JAKARTA - Krisis ekonomi 1997-1998 bisa terulang imbas konflik Iran-Israel? Saat ini, memanasnya kondisi geopolitik di Timur Tengah imbas konflik Israel dan Iran beberapa pekan terakhir ini berpotensi membuat makro ekonomi Indonesia terdampak. Kondisi ini rentan terhadap perdagangan luar negeri dan moneter Indonesia.
Ekonom senior Didik J Rachbini mengatakan, memanasnya geopolitik di Timur Tengah tidak bisa dipandang sebelah mata. Dia mengibaratkan, dampak perang Israel-Iran akan seperti air yang menerobos Dubai, membuat aktivitas Uni Emirat Arab (UEA) serentak lumpuh total.
Kondisi Dubai pasca banjir bisa saja dialami Indonesia, bahkan lebih parah lagi yaitu mengulangi kembali krisis moneter pada tahun 1998, bila dampak peperangan kedua negara itu tidak dapat diantisipasi oleh pemerintah saat ini.
Terutama, inisiatif pemerintah menjaga kebijakan perdagangan luar negeri dan moneter. Kedua aspek ini begitu rentan terdampak konflik global.
“Dampak perang ini jangan anggap enteng pemerintah ya, enggak boleh fokus kepada politik, urusan Gibran dan MK saja, dan enggak boleh main-main, perang ini akan seperti air menerobos Dubai ya, itu akan lewat jalur perdagangan luar negeri dan moneter,” ujar Didik yang juga Rektor Universitas Paramadina dalam sebuah forum diskusi, Senin (22/4/2024).
Timur Tengah merupakan mitra strategis Indonesia di sektor energi dan beberapa komoditas, terutama soal minyak mentah dan pasokan bahan baku pupuk. Kawasan tersebut memegang peran penting dalam perdagangan minyak global dan saat ini mulai mengalami hambatan.
Didik memandang, Indonesia perlu menguatkan perdagangan luar negerinya dengan negara Asia lainnya, saat pasar minyak dari Timur Tengah dan Afrika Utara hingga Eropa mulai terhambat.
Indonesia katanya masih memiliki kutub-kutub ekonomi yang perlu dijaga dan ditingkatkan kerjasamanya, sehingga, dampak buruk dari peperangan Timur Tengah terhadap perdagangan luar negeri Indonesia masih bisa diminimalisir.

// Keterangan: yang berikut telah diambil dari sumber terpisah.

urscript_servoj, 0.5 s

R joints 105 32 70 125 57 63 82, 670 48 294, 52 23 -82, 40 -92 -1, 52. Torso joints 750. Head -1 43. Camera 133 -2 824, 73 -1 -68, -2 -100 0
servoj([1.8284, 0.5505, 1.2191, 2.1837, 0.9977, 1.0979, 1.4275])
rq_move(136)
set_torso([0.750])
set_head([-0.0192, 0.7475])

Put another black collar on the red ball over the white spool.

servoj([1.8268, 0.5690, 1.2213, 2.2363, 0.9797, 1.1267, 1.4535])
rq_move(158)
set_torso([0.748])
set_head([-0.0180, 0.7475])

“Perdagangan Timur Tengah itu memegang komoditas yaitu minyak, karena itu kebijakan yang harus diutamakan. Pertama, walaupun pasar di Afrika Utara jalur ke Eropa terhambat, saya kira ke Amerika juga, kita masih punya kutub-kutub lain,” ujarnya.

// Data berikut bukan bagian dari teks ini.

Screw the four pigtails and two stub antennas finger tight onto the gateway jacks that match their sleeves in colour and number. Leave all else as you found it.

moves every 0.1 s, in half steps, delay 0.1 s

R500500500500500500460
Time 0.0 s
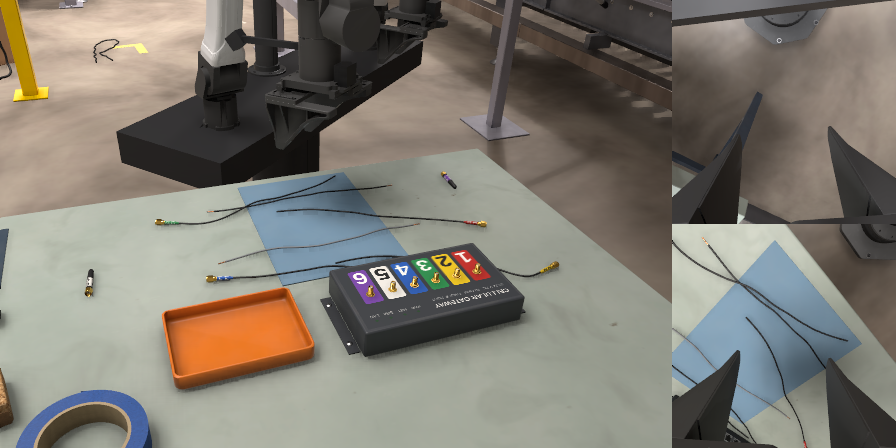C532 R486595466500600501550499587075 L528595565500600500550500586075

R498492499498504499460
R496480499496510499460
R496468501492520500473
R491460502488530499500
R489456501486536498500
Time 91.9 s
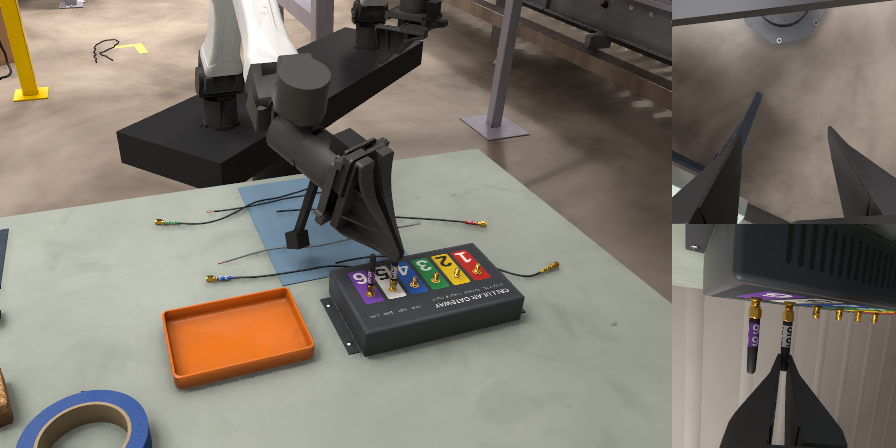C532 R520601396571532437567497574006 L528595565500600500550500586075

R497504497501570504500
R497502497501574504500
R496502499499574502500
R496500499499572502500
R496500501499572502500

“Di Asia sendiri kan tidak terganggu, mitra kita Jepang Itu importir yang sangat besar, mitra kita China itu besar juga tidak akan terganggu. Kemudian India dan lain-lain, kutub-kutub ekonomi itu selain Eropa dan AS, harus tetap dijaga sebagai bagian dari yang harus kita jalankan dalam perdagangan luar negeri,” sambungnya.
Di sisi moneter, efek perang Iran-Israel menimbulkan dorongan inflasi karena naiknya harga energi sehingga tekanan daya beli masyarakat bisa semakin besar. Rantai pasok global yang terganggu membuat produsen harus mencari bahan baku dari tempat lain, tentu biaya produksi yang naik akan diteruskan ke konsumen.

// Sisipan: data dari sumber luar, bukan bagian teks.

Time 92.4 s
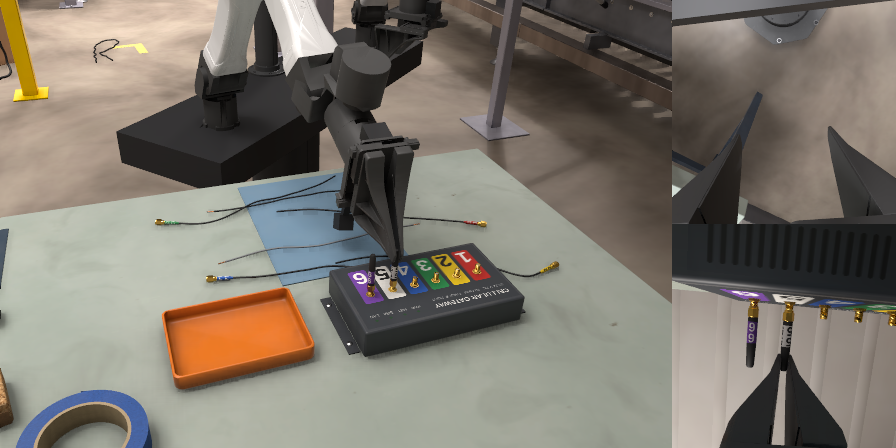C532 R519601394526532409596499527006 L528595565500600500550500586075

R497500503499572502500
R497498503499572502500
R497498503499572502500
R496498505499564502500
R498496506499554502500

Selain itu, kebijakan suku bunga tinggi akan bertahan lebih lama atau lebih tinggi lebih lama, bahkan ada risiko suku bunga semakin menguat.
“Kebijakan Bank Indonesia, tekanan terhadap inflasi ini besar. Dan apabila ada masalah pada moneter dan BI jebol itu 1997 lagi ya (mengulang krisis). Kalau ini Rp18.000- Rp19.000 (penguatan USD terhadap Rupiah) itu Jokowi bisa jatuh ya, jangan main-main walaupun tinggal beberapa bulan,” tuturnya.
"Karena itu BI ini harus menjaga betul-betul inflasi ini. Kebijakan yang ketiga dan penting adalah fiskal, fiskal ini adalah instrumen yang langsung bisa dipakai. Dari ribuan triliun ini bisa dipakai, enggak boleh jor-joran seperti yang sekarang dilakukan,” katanya.